100_4705Gebundene Ausgabe: 448 Seiten
Verlag: dtv Verlagsgesellschaft (1. März 2015)
Sprache: Deutsch
ISBN-13: 978-3423761093
Vom Hersteller empfohlenes Alter: 14 – 16 Jahre
Preis: 16,99€
auch als E-Book erhältlich

 

 

Es gibt gute und böse Dämonen – oder etwa nicht?

Inhalt:
Nicki ist 15, als sie in der Berliner U-Bahn Canon kennenlernt, der ebenso wie sie gerne zeichnet. Viel wissen sie nicht voneinander, nicht einmal die richtigen Namen. Trotzdem fühlt Nicki sich zu Canon hingezogen. Als sie eines Nachts einen verstörenden Anruf von Canon erhält, macht sie sich auf die Suche nach ihm, obwohl er genau das nicht wollte. Und natürlich gerät Nicki schon bald in Gefahr, denn mit Dämonen ist nicht zu spaßen …

Meine Meinung:
Ich habe fast alle Werke von Jenny-Mai Nuyen gelesen. Sie kann mich einfach immer wieder begeistern. Da wären einmal ihr wundervoller Schreibstil, der so ausdrucksstark und bildhaft ist. Das setzt bei mir sofort das Kopfkino in Gang, und so macht das Lesen gleich noch viel mehr Spaß. Außerdem hat die Autorin immer ganz tolle Ideen für den Plot, die sie auch gut umsetzen kann.

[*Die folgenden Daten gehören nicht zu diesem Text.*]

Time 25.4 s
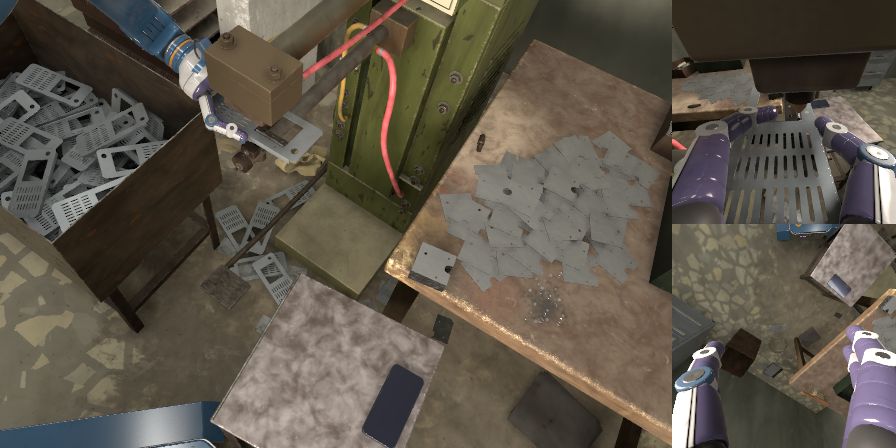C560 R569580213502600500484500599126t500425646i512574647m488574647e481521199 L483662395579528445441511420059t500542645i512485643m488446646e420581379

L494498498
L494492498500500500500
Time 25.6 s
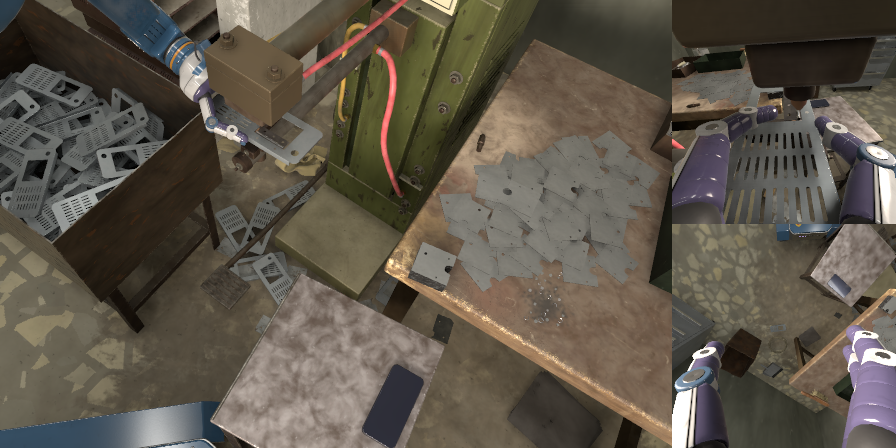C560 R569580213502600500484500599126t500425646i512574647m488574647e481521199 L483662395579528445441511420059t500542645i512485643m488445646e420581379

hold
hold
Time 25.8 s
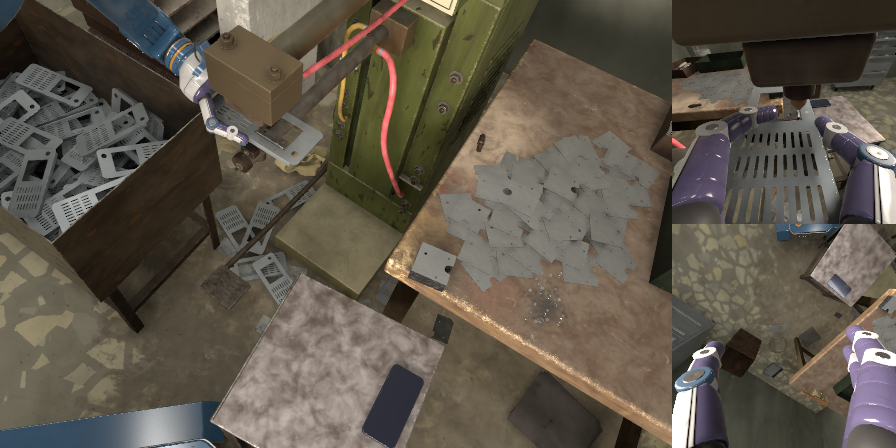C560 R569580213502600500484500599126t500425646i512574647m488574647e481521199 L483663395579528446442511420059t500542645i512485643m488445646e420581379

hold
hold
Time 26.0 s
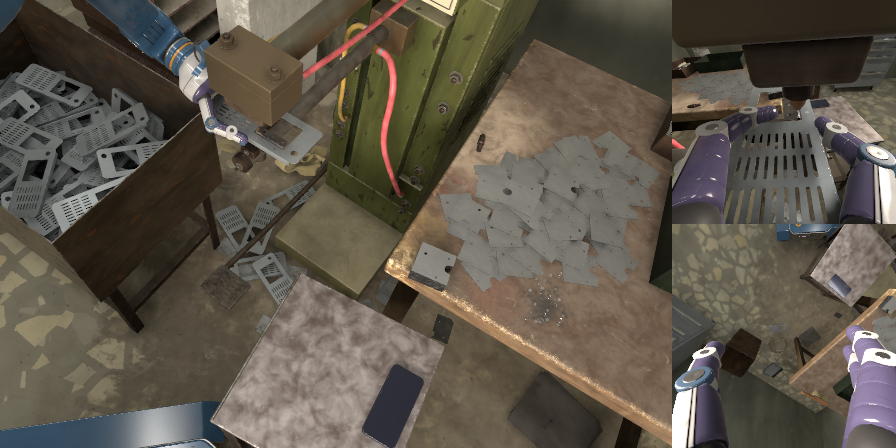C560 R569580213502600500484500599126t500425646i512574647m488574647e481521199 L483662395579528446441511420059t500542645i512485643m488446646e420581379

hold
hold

Auch „Nacht ohne Namen“ konnte mich für sich einnehmen, wenn auch die Handlung zuweilen etwas verwirrend war. Die verschiedenen Dämonen und Weltebenen und dies und das waren mir stellenweise ein bisschen zu viel, um beim lockeren Lesen noch hundertprozentig durchzublicken. Aber eigentlich hat mich das nicht groß gestört. Ein Lesevergnügen war es trotzdem. Schon allein die bunte Vielfalt der Wesen und Orte haben mich fasziniert. Dabei war mir die Protagonistin Nicki sehr sympathisch. Sie ist ein Mädchen mit Prinzipien und Charakter, und dazu noch clever. Ich habe es genossen, an ihrer Seite dieses Abenteuer zu bestehen und mit ihr zu rätseln, was wie zusammenhängt, und um ihre große Liebe zu bangen.

Erzählt wird die Geschichte in der 3. Person, aber aus Nickis Sicht. So wird man ganz dicht an dieser Protagonistin durch die Handlung geführt und erlebt ihre Gefühle und Gedanken hautnah mit.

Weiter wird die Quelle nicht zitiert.